Introduction of PHASEfilter

PHASEfilter is a bioinformatic package that allow to identify the heterozygous variants that are present in diploid species. For that, it is necessary to have a diploid version of the reference genome and two variant files (vcf), one for each ploidy of the reference.

This package offer five tools:

  • phasefilter

  • phasefilter_single

  • reference_statistics

  • synchronize_genomes

  • make_alignment

phasefilter

Identifies heterozygous variations and create three VCF files for each direction of analysis: 1) valid; 2) heterozygous variants; 3) loss of heterozygous (LOH). Make the analysis in both directions, from reference A to reference B and vice-versa. It accept 5 mandatory parameters and two optional parameters. It is also possible define the threshold of Heterozygous/Homozygous variants based on Allele Count (AC) that must exist in the VCF file. These values are added by the caller, like GATK. A threshold that allow to remove variants with low Allele Frequency values it is also possible to set, but once again, it is ncessary to have Allele Count (AC) in each variant in VCF.

phasefilter_single

Identifies heterozygous variations and create three VCF files: 1) valid; 2) heterozygous variants; 3) loss of heterozygous (LOH). Only make the analysis in one direction, from reference A to reference B. It accept 5 mandatory parameters and two optional parameters. It is also possible define the threshold of Heterozygous/Homozygous variants based on Allele Count (AC) that must exist in the VCF file.
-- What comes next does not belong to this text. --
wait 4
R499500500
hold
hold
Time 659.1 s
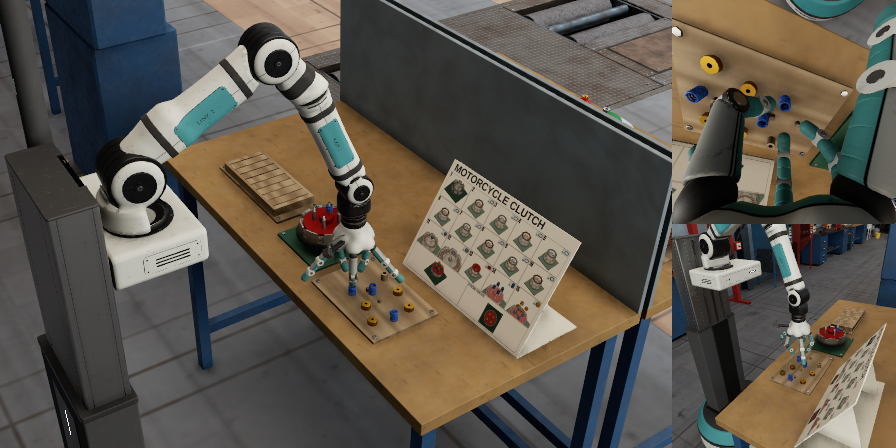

These values are added by the caller, like GATK. A threshold that allow to remove variants with low Allele Frequency values it is also possible.

reference_statistics

Creates a report based on the number of bases that exists in the chromosomes. It accept 2 mandatory parameters.

synchronize_genomes

Synchronize two references and add two new fields (StartHit;EndHit) GFF with the positions on hit reference. If you you a VCF file only adds (start_hit) tag to the VCF INFO. It accept 4 mandatory parameters and one optional parameter. It is necessary to pass a VCF or a GFF file.

make_alignment

Obtain the percentage of the minimap2 alignment between chromosomes and create an output in Clustal X format. It accept 3 mandatory parameters and two optional parameters.